The parameter strict is a bitwise or of the following flags:
UNIFY_ALLOW_NONE: Require an exact match between PARM and ARG.
UNIFY_ALLOW_MORE_CV_QUAL: Allow the deduced ARG to be more cv-qualified (by qualification conversion) than ARG.
UNIFY_ALLOW_LESS_CV_QUAL: Allow the deduced ARG to be less cv-qualified than ARG.
UNIFY_ALLOW_DERIVED: Allow the deduced ARG to be a template base class of ARG, or a pointer to a template base class of the type pointed to by ARG.
UNIFY_ALLOW_INTEGER: Allow any integral type to be deduced. See the TEMPLATE_PARM_INDEX case for more information.
UNIFY_ALLOW_OUTER_LEVEL: This is the outermost level of a deduction. Used to determine validity of qualification conversions. A valid qualification conversion must have const qualified pointers leading up to the inner type which requires additional CV quals, except at the outer level, where const is not required [conv.qual]. It would be normal to set this flag in addition to setting UNIFY_ALLOW_MORE_CV_QUAL.
UNIFY_ALLOW_OUTER_MORE_CV_QUAL: This is the outermost level of a deduction, and PARM can be more CV qualified at this point.
UNIFY_ALLOW_OUTER_LESS_CV_QUAL: This is the outermost level of a deduction, and PARM can be less CV qualified at this point.
UNIFY_ALLOW_MAX_CORRECTION: This is an INTEGER_TYPE's maximum value. Used if the range may have been derived from a size specification, such as an array size.
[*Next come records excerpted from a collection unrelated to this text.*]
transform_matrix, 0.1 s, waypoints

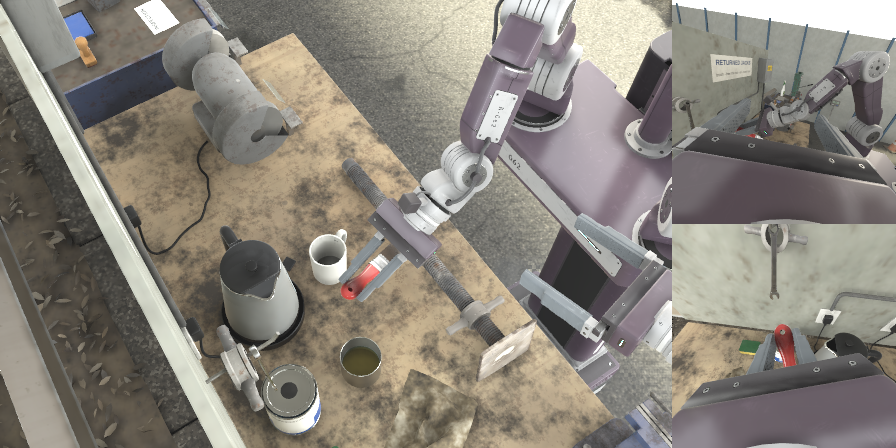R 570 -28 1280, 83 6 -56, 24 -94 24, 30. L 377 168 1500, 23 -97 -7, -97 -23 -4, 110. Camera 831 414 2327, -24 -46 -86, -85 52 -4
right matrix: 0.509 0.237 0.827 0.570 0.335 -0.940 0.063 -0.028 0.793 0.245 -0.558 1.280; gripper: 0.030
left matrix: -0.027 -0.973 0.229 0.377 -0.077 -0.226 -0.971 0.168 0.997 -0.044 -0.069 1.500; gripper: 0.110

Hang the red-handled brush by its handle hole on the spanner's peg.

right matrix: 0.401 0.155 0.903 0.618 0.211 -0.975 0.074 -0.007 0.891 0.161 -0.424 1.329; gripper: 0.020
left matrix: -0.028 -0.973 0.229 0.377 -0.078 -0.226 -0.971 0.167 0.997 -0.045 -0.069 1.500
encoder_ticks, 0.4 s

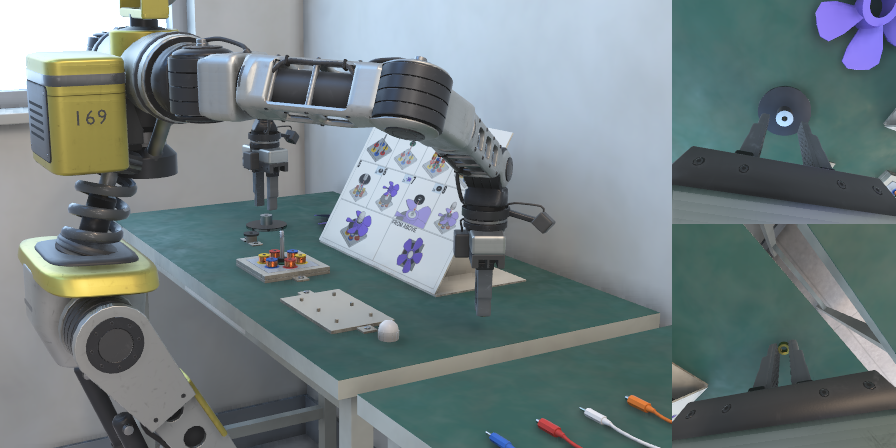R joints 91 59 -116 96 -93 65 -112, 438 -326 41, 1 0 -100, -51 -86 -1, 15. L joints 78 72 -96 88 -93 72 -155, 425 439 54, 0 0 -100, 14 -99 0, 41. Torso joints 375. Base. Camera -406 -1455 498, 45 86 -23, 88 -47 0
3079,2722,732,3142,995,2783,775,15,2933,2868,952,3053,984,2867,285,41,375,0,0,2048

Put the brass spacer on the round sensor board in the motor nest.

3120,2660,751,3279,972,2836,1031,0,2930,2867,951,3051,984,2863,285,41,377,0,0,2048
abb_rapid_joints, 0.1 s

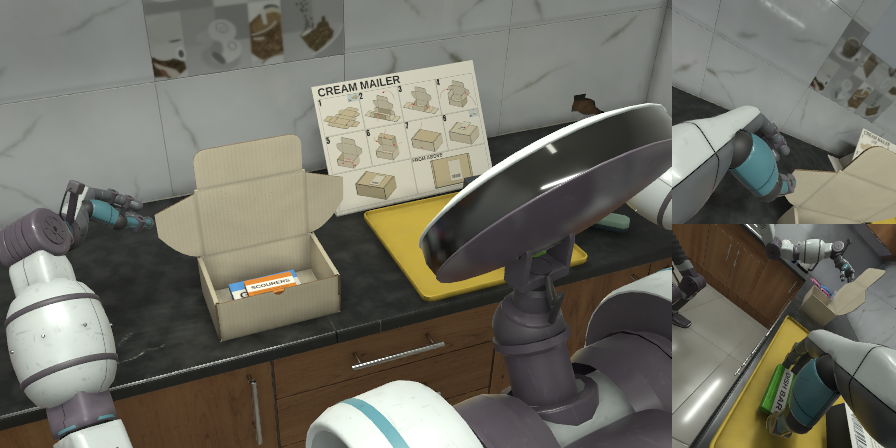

If the size was given by a nontype template parameter N, the maximum value will have the form N-1. The flag says that we can (and indeed must) unify N with (ARG + 1), an exception to the normal rules on folding PARM.
9735 static int
9736 unify (tree tparms, tree targs, tree parm, tree arg, int strict) in pt.c
9737 {
9738 int idx;
9739 tree targ;
9740 tree tparm;
9741 int strict_in = strict;
9742
9743 /* I don't think this will do the right thing with respect to types.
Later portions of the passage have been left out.